Sensitivity analyses controlling for device characteristics and tracking quality confirmed the robustness of primary findings, with effect sizes remaining large despite slight attenuation when accounting for these potential confounds (see Supplementary Table S1).

Table 3. Logistic mixed-effects model results for comprehension accuracy.

Visual Condition	Odds Ratio	95% CI	z-Value	p-Value	Predicted Probability (%)
Control (Reference)	1.00	-	-	-	87.3 [84.1, 90.1]
Central Loss	0.31	[0.24, 0.39]	−8.92	<0.001	61.2 [56.8, 65.4]
Peripheral Loss	0.52	[0.41, 0.66]	−5.23	<0.001	74.6 [70.9, 78.0]
Scattered Loss	0.44	[0.35, 0.56]	−6.47	<0.001	69.8 [66.0, 73.4]
Complexity Level
Low (Reference)	1.00	-	-	-	82.4 [79.8, 84.8]
Medium	0.76	[0.68, 0.85]	−4.82	<0.001	76.3 [73.5, 78.9]
High	0.58	[0.52, 0.65]	−8.13	<0.001	69.1 [66.2, 71.9]
Interaction Effects (Condition × Complexity)
Central × Medium	0.82	[0.67, 1.01]	−1.87	0.062	-
Central × High	0.64	[0.52, 0.79]	−4.21	<0.001	-
Peripheral × Medium	0.91	[0.74, 1.11]	−0.94	0.347	-
Peripheral × High	0.78	[0.64, 0.96]	−2.35	0.019	-
Scattered × Medium	0.86	[0.70, 1.05]	−1.48	0.139	-
Scattered × High	0.71	[0.58, 0.87]	−3.24	0.001	-

Model fit statistics: Marginal R² = 0.24, Conditional R² = 0.38, ICC = 0.18. Note: Model specification: glmer(Accuracy ~ Condition × Complexity + (1|Participant), family = binomial, data = trial_data).
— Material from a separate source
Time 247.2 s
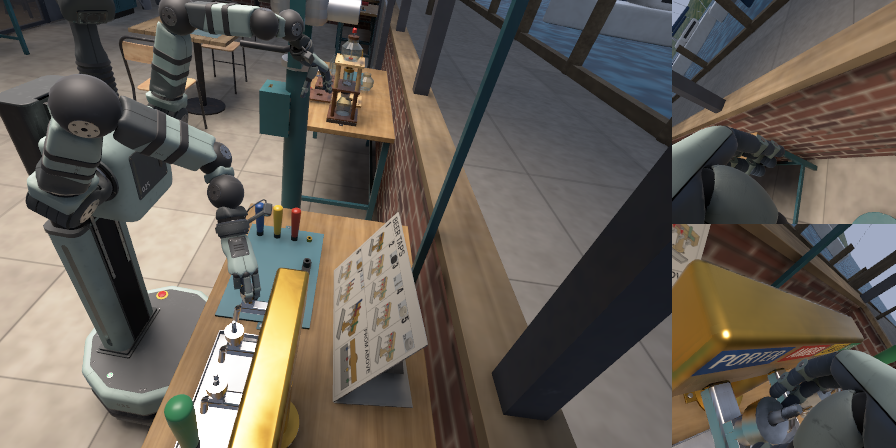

N = 8172 trials from 227 participants. Odds ratios < 1 indicate reduced odds of correct response relative to reference category.

presents the results from the primary logistic mixed-effects model analysis of comprehension accuracy. The odds ratios quantify the multiplicative change in odds of answering correctly for each visual deficit condition relative to controls. For example, participants with central vision loss had 0.31 times the odds (or 69% lower odds) of correct responses compared to controls. The interaction terms reveal that the negative effects of visual deficits were amplified for high-complexity stimuli, with the Central × High interaction (OR = 0.64) indicating an additional 36% reduction in odds beyond the main effects. The predicted probabilities in the rightmost column translate these odds ratios into more interpretable accuracy percentages, showing the substantial performance gaps between conditions.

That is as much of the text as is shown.